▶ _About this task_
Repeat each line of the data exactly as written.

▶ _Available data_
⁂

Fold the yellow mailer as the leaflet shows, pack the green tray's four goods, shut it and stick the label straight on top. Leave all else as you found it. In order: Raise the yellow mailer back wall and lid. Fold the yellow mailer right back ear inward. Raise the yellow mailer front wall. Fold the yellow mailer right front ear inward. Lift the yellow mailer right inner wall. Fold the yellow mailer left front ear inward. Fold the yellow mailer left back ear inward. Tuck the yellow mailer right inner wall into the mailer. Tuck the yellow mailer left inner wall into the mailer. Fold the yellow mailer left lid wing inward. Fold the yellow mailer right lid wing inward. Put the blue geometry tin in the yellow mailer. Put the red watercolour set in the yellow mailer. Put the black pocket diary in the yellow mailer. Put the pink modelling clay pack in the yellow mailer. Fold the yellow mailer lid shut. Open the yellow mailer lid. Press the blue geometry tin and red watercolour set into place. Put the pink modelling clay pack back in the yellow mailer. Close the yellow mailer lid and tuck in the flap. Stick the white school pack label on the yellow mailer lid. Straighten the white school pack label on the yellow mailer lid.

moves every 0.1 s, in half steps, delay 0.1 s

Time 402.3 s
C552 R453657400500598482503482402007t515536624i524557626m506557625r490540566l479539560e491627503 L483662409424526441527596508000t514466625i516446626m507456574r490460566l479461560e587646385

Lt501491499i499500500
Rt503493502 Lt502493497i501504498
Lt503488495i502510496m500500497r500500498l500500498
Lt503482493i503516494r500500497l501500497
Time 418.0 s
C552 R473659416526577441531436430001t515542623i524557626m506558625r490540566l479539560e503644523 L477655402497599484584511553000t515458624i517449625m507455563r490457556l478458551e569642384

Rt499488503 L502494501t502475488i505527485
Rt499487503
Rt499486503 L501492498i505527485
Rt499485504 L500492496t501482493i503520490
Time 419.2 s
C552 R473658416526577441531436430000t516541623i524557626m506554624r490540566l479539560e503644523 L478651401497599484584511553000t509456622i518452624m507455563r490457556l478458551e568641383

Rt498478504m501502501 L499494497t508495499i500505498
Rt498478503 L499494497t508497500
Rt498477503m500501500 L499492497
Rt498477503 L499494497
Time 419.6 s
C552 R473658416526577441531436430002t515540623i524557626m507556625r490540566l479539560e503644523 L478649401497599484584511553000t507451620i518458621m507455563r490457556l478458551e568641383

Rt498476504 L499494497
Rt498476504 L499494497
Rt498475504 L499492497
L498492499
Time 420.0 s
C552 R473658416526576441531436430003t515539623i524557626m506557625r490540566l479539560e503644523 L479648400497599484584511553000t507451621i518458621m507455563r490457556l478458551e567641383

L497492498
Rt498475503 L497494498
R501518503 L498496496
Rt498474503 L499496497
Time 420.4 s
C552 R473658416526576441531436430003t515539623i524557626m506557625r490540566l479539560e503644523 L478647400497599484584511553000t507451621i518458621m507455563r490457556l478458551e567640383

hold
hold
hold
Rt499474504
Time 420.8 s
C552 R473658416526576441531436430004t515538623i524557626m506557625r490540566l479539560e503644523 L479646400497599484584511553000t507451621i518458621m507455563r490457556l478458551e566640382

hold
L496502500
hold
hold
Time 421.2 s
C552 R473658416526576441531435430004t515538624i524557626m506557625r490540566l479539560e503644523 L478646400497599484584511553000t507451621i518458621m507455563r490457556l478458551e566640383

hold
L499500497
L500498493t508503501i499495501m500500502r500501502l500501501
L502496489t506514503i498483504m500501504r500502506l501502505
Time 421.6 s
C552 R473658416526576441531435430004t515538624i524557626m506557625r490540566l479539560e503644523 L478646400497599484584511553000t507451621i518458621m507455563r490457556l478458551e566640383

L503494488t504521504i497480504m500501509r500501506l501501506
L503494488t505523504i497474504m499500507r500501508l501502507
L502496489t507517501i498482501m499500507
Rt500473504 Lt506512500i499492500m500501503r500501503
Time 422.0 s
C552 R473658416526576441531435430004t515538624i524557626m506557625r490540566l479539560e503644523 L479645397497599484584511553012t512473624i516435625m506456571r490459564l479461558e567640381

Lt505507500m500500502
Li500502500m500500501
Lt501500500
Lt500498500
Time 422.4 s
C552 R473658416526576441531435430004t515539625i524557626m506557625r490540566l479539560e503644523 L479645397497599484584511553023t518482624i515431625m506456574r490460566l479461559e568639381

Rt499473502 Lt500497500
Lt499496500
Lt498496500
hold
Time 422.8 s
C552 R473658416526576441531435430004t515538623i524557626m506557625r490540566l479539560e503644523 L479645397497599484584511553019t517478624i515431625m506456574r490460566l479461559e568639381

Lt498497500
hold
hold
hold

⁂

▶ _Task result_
Fold the yellow mailer as the leaflet shows, pack the green tray's four goods, shut it and stick the label straight on top. Leave all else as you found it. In order: Raise the yellow mailer back wall and lid. Fold the yellow mailer right back ear inward. Raise the yellow mailer front wall. Fold the yellow mailer right front ear inward. Lift the yellow mailer right inner wall. Fold the yellow mailer left front ear inward. Fold the yellow mailer left back ear inward. Tuck the yellow mailer right inner wall into the mailer. Tuck the yellow mailer left inner wall into the mailer. Fold the yellow mailer left lid wing inward. Fold the yellow mailer right lid wing inward. Put the blue geometry tin in the yellow mailer. Put the red watercolour set in the yellow mailer. Put the black pocket diary in the yellow mailer. Put the pink modelling clay pack in the yellow mailer. Fold the yellow mailer lid shut. Open the yellow mailer lid. Press the blue geometry tin and red watercolour set into place. Put the pink modelling clay pack back in the yellow mailer. Close the yellow mailer lid and tuck in the flap. Stick the white school pack label on the yellow mailer lid. Straighten the white school pack label on the yellow mailer lid.

moves every 0.1 s, in half steps, delay 0.1 s

Time 402.3 s
C552 R453657400500598482503482402007t515536624i524557626m506557625r490540566l479539560e491627503 L483662409424526441527596508000t514466625i516446626m507456574r490460566l479461560e587646385

Lt501491499i499500500
Rt503493502 Lt502493497i501504498
Lt503488495i502510496m500500497r500500498l500500498
Lt503482493i503516494r500500497l501500497
Time 418.0 s
C552 R473659416526577441531436430001t515542623i524557626m506558625r490540566l479539560e503644523 L477655402497599484584511553000t515458624i517449625m507455563r490457556l478458551e569642384

Rt499488503 L502494501t502475488i505527485
Rt499487503
Rt499486503 L501492498i505527485
Rt499485504 L500492496t501482493i503520490
Time 419.2 s
C552 R473658416526577441531436430000t516541623i524557626m506554624r490540566l479539560e503644523 L478651401497599484584511553000t509456622i518452624m507455563r490457556l478458551e568641383

Rt498478504m501502501 L499494497t508495499i500505498
Rt498478503 L499494497t508497500
Rt498477503m500501500 L499492497
Rt498477503 L499494497
Time 419.6 s
C552 R473658416526577441531436430002t515540623i524557626m507556625r490540566l479539560e503644523 L478649401497599484584511553000t507451620i518458621m507455563r490457556l478458551e568641383

Rt498476504 L499494497
Rt498476504 L499494497
Rt498475504 L499492497
L498492499
Time 420.0 s
C552 R473658416526576441531436430003t515539623i524557626m506557625r490540566l479539560e503644523 L479648400497599484584511553000t507451621i518458621m507455563r490457556l478458551e567641383

L497492498
Rt498475503 L497494498
R501518503 L498496496
Rt498474503 L499496497
Time 420.4 s
C552 R473658416526576441531436430003t515539623i524557626m506557625r490540566l479539560e503644523 L478647400497599484584511553000t507451621i518458621m507455563r490457556l478458551e567640383

hold
hold
hold
Rt499474504
Time 420.8 s
C552 R473658416526576441531436430004t515538623i524557626m506557625r490540566l479539560e503644523 L479646400497599484584511553000t507451621i518458621m507455563r490457556l478458551e566640382

hold
L496502500
hold
hold
Time 421.2 s
C552 R473658416526576441531435430004t515538624i524557626m506557625r490540566l479539560e503644523 L478646400497599484584511553000t507451621i518458621m507455563r490457556l478458551e566640383

hold
L499500497
L500498493t508503501i499495501m500500502r500501502l500501501
L502496489t506514503i498483504m500501504r500502506l501502505
Time 421.6 s
C552 R473658416526576441531435430004t515538624i524557626m506557625r490540566l479539560e503644523 L478646400497599484584511553000t507451621i518458621m507455563r490457556l478458551e566640383

L503494488t504521504i497480504m500501509r500501506l501501506
L503494488t505523504i497474504m499500507r500501508l501502507
L502496489t507517501i498482501m499500507
Rt500473504 Lt506512500i499492500m500501503r500501503
Time 422.0 s
C552 R473658416526576441531435430004t515538624i524557626m506557625r490540566l479539560e503644523 L479645397497599484584511553012t512473624i516435625m506456571r490459564l479461558e567640381

Lt505507500m500500502
Li500502500m500500501
Lt501500500
Lt500498500
Time 422.4 s
C552 R473658416526576441531435430004t515539625i524557626m506557625r490540566l479539560e503644523 L479645397497599484584511553023t518482624i515431625m506456574r490460566l479461559e568639381

Rt499473502 Lt500497500
Lt499496500
Lt498496500
hold
Time 422.8 s
C552 R473658416526576441531435430004t515538623i524557626m506557625r490540566l479539560e503644523 L479645397497599484584511553019t517478624i515431625m506456574r490460566l479461559e568639381

Lt498497500
hold
hold
hold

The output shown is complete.